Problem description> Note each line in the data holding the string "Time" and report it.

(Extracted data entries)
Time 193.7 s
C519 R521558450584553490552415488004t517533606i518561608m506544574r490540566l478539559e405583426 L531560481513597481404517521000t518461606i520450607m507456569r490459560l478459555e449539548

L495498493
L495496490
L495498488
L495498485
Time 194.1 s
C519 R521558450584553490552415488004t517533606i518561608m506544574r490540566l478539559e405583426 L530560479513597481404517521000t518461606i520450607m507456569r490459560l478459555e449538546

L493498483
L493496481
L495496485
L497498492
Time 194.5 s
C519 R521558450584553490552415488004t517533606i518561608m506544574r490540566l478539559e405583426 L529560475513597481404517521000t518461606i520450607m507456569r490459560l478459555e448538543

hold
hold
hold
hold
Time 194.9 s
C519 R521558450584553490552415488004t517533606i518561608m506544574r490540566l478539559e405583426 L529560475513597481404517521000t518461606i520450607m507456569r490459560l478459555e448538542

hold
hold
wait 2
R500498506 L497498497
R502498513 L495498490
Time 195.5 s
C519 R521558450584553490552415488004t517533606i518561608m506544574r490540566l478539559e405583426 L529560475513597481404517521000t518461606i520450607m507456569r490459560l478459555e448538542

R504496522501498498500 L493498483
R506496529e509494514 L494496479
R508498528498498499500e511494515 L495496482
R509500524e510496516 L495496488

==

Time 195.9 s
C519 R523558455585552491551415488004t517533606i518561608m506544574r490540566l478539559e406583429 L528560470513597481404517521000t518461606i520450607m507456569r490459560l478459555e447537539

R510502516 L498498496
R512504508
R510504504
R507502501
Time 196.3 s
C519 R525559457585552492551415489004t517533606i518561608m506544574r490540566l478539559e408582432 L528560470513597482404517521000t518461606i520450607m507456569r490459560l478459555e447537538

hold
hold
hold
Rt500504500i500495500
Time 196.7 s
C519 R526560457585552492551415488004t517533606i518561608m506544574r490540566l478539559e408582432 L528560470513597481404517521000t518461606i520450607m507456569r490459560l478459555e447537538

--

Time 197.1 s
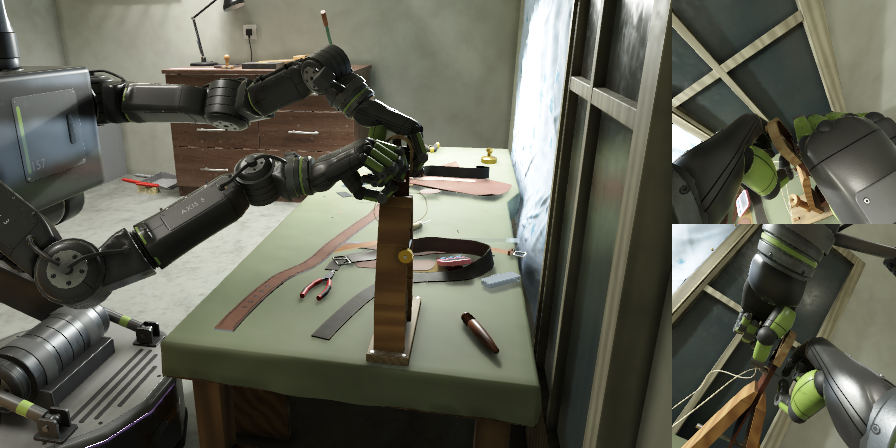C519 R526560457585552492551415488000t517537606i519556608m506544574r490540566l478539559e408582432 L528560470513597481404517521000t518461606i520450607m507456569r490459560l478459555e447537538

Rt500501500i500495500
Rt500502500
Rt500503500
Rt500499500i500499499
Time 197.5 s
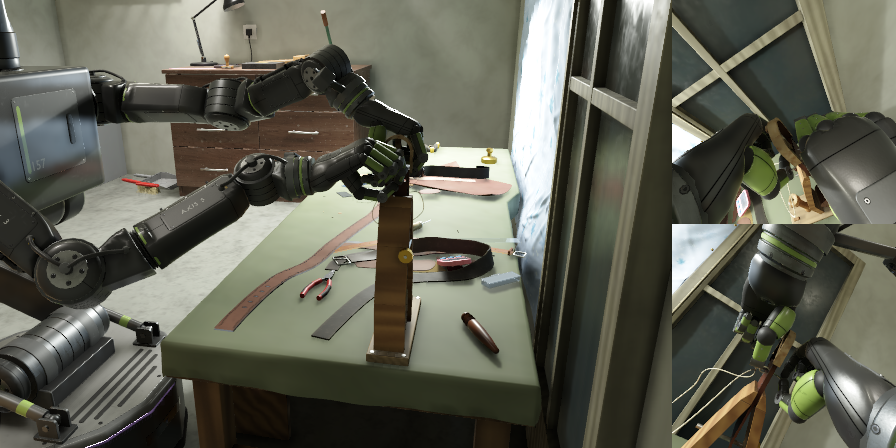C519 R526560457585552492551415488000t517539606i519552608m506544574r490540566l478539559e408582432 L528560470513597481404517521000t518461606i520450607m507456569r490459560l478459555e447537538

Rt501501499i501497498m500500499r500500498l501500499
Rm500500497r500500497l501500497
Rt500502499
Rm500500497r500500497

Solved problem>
Time 193.7 s
Time 194.1 s
Time 194.5 s
Time 194.9 s
Time 195.5 s
Time 195.9 s
Time 196.3 s
Time 196.7 s
Time 197.1 s
Time 197.5 s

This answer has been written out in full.